In the direction of large models, technology giants are training larger models, while academia is thinking of ways to optimize them. Recently, the method of optimizing computing power has risen to a new level.

Large-scale language models (LLM) have revolutionized the field of natural language processing (NLP), demonstrating extraordinary capabilities such as emergence and epiphany. However, if you want to build a model with certain general capabilities, billions of parameters are needed, which greatly raises the threshold for NLP research. The LLM model tuning process usually requires expensive GPU resources, such as an 8×80GB GPU device, which makes it difficult for small laboratories and companies to participate in research in this field.

Recently, people are studying parameter efficient fine-tuning techniques (PEFT), such as LoRA and Prefix-tuning, which provide solutions for tuning LLM with limited resources. However, these methods do not provide practical solutions for full-parameter fine-tuning, which has been recognized as a more powerful method than parameter-efficient fine-tuning.

In the paper "Full Parameter Fine-tuning for Large Language Models with Limited Resources" submitted by Qiu Xipeng's team at Fudan University last week, researchers proposed a new optimizer LOw- Memory Optimization (LOMO).

By integrating LOMO with existing memory saving techniques, the new approach reduces memory usage to 10.8% compared to the standard approach (DeepSpeed ​​solution).
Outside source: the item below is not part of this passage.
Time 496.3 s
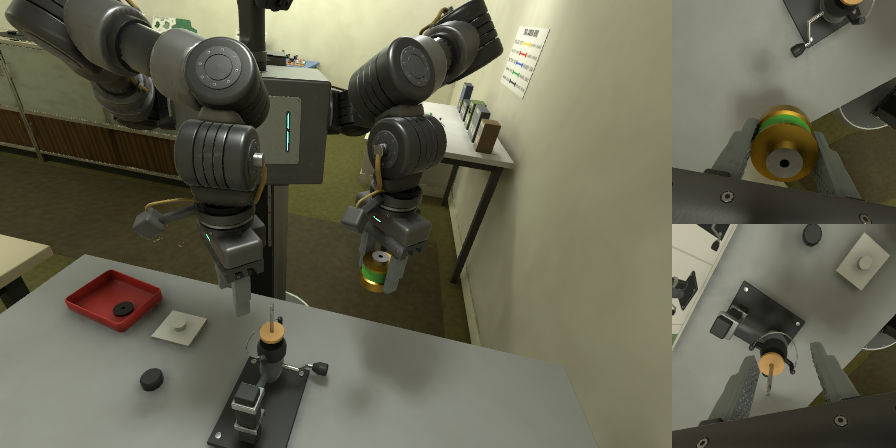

As a result, the new approach enables full parameter fine-tuning of a 65B model on a machine with 8×RTX 3090s, each with 24GB of memory.

65 billion parameters, 8 GPUs can fine-tune all parameters: Qiu Xipeng’s team has lowered the threshold for large models

Paper link: https://arxiv.org/abs/2306.09782

In this work, the author analyzed four aspects of memory usage in LLM: activation, optimizer state, gradient tensor and parameters, and optimized the training process in three aspects:

  1. We rethought the function of the optimizer from an algorithmic perspective and found that SGD is a good alternative in fine-tuning the complete parameters of LLM. This allows the authors to delete entire parts of the optimizer state, since SGD does not store any intermediate state.
  2. The newly proposed optimizer LOMO reduces the memory usage of gradient tensors to O(1), which is equivalent to the memory usage of the largest gradient tensor.
  3. To stabilize mixed-precision training using LOMO, the authors integrate gradient normalization, loss scaling, and convert certain calculations to full precision during training.

#New technology makes memory usage equal to parameter usage plus activation and maximum gradient tensors. The memory usage of full parameter fine-tuning is pushed to the extreme, which is only equivalent to the usage of inference. This is because the memory footprint of the forward backward process should be no less than that of the forward process alone. It is worth noting that when using LOMO to save memory, the new method ensures that the fine-tuning process is not affected, because the parameter update process is still equivalent to SGD.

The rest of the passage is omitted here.